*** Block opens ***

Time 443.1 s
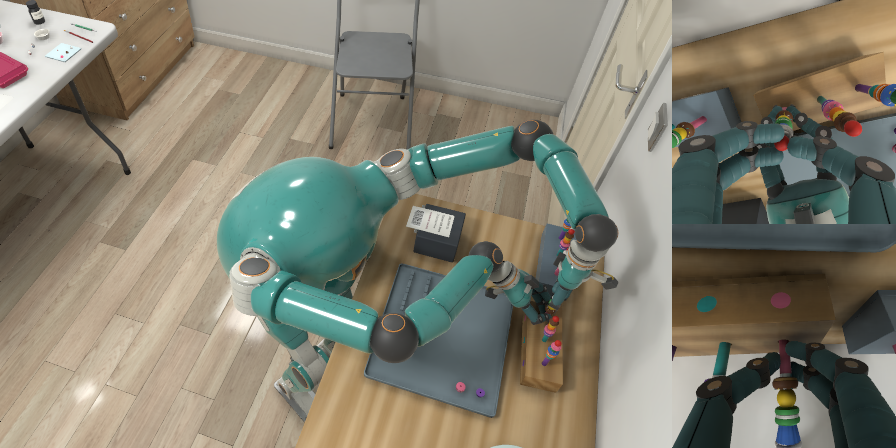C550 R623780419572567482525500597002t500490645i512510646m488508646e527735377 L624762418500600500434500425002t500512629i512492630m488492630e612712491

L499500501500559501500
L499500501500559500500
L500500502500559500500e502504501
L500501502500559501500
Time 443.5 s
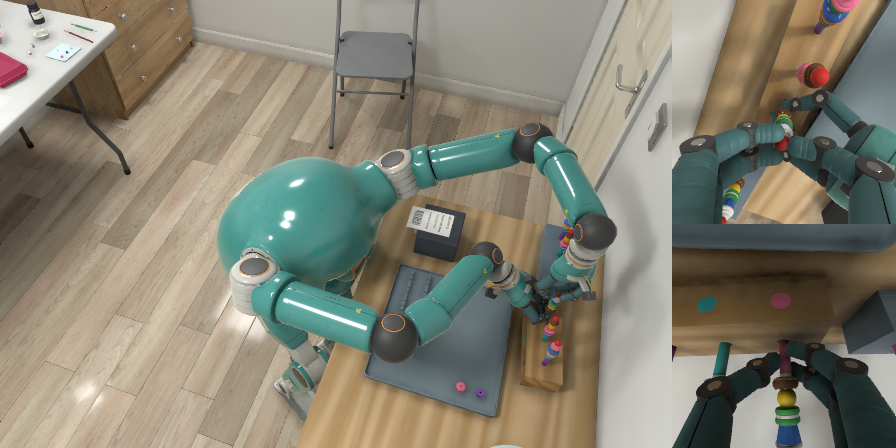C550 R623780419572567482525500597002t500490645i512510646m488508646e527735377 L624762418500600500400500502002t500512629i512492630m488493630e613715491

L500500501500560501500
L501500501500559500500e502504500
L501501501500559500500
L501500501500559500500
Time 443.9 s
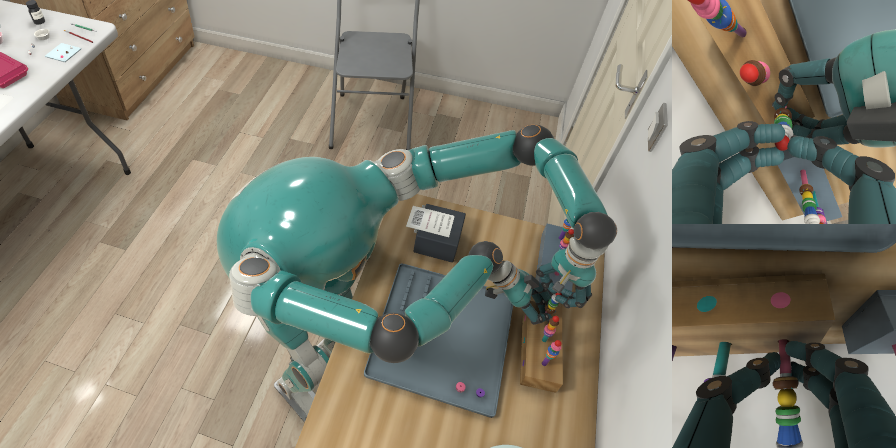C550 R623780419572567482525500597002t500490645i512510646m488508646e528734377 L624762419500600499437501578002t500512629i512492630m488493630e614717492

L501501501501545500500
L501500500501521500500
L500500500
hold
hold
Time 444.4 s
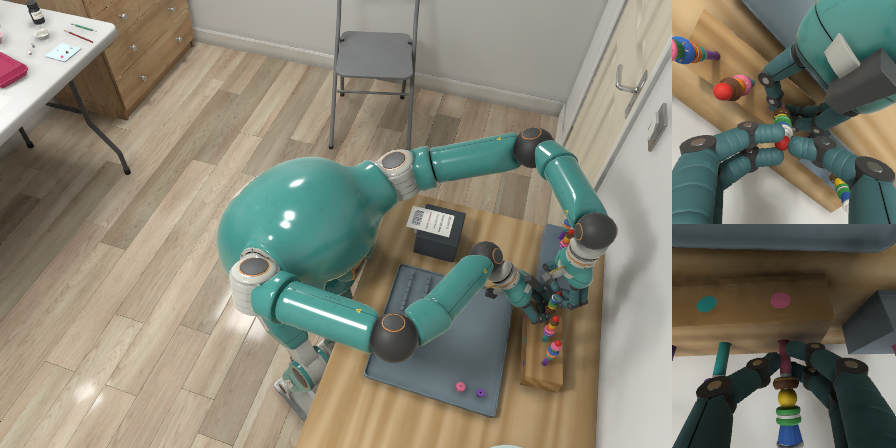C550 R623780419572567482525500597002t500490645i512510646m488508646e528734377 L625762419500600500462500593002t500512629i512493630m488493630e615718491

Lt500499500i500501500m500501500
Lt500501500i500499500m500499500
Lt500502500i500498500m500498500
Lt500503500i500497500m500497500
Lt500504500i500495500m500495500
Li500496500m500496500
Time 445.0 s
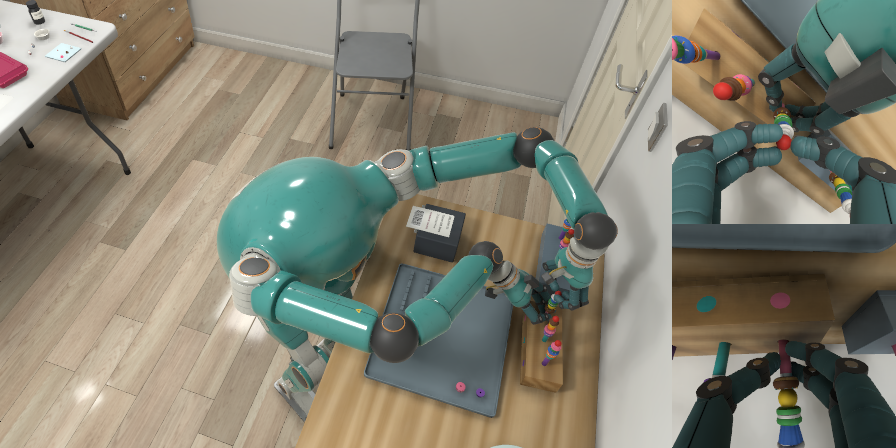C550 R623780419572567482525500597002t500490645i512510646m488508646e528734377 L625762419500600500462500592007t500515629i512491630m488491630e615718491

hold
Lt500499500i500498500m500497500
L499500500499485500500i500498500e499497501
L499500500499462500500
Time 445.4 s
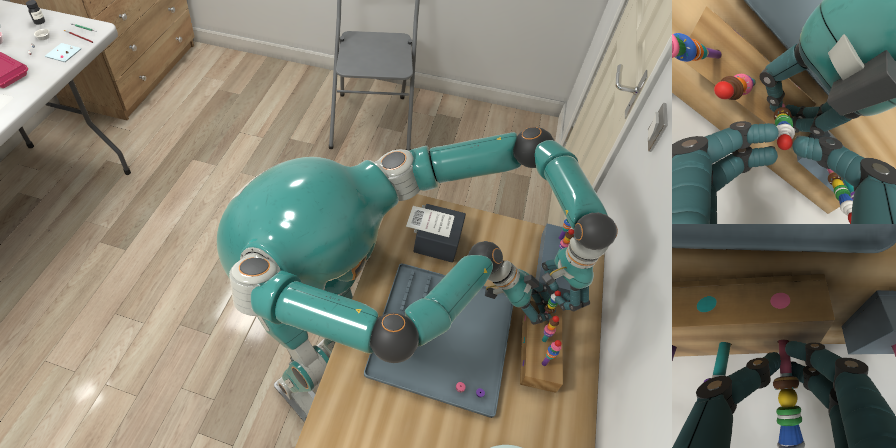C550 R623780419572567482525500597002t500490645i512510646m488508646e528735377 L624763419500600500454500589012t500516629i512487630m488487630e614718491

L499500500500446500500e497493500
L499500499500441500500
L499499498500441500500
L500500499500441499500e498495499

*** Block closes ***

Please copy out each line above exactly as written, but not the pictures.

Time 443.1 s
C550 R623780419572567482525500597002t500490645i512510646m488508646e527735377 L624762418500600500434500425002t500512629i512492630m488492630e612712491

L499500501500559501500
L499500501500559500500
L500500502500559500500e502504501
L500501502500559501500
Time 443.5 s
C550 R623780419572567482525500597002t500490645i512510646m488508646e527735377 L624762418500600500400500502002t500512629i512492630m488493630e613715491

L500500501500560501500
L501500501500559500500e502504500
L501501501500559500500
L501500501500559500500
Time 443.9 s
C550 R623780419572567482525500597002t500490645i512510646m488508646e528734377 L624762419500600499437501578002t500512629i512492630m488493630e614717492

L501501501501545500500
L501500500501521500500
L500500500
hold
hold
Time 444.4 s
C550 R623780419572567482525500597002t500490645i512510646m488508646e528734377 L625762419500600500462500593002t500512629i512493630m488493630e615718491

Lt500499500i500501500m500501500
Lt500501500i500499500m500499500
Lt500502500i500498500m500498500
Lt500503500i500497500m500497500
Lt500504500i500495500m500495500
Li500496500m500496500
Time 445.0 s
C550 R623780419572567482525500597002t500490645i512510646m488508646e528734377 L625762419500600500462500592007t500515629i512491630m488491630e615718491

hold
Lt500499500i500498500m500497500
L499500500499485500500i500498500e499497501
L499500500499462500500
Time 445.4 s
C550 R623780419572567482525500597002t500490645i512510646m488508646e528735377 L624763419500600500454500589012t500516629i512487630m488487630e614718491

L499500500500446500500e497493500
L499500499500441500500
L499499498500441500500
L500500499500441499500e498495499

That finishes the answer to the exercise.